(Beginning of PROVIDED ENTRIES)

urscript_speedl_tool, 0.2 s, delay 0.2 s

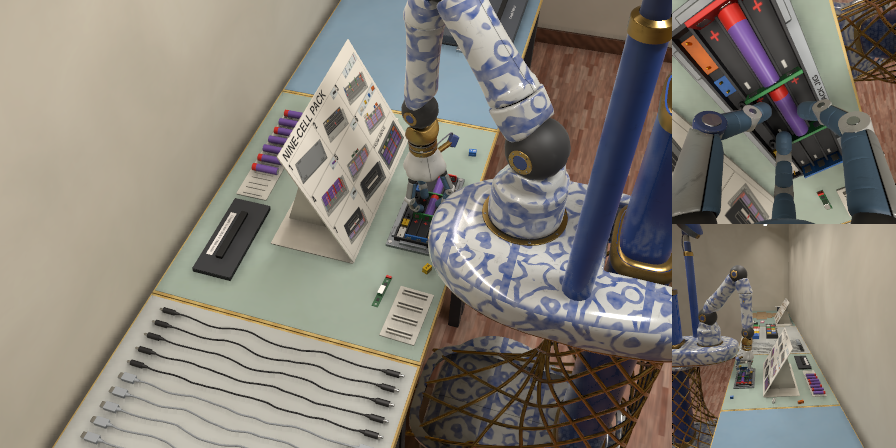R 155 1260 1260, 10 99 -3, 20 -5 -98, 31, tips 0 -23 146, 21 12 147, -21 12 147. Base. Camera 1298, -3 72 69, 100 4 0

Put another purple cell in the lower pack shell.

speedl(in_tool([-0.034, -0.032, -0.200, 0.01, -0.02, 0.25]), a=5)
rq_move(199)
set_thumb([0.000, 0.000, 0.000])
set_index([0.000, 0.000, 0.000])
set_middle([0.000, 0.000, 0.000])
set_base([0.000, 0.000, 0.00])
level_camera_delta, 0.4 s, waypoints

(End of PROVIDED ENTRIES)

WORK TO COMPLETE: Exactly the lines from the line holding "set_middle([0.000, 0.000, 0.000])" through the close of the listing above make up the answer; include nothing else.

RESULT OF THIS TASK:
set_middle([0.000, 0.000, 0.000])
set_base([0.000, 0.000, 0.00])
level_camera_delta, 0.4 s, waypoints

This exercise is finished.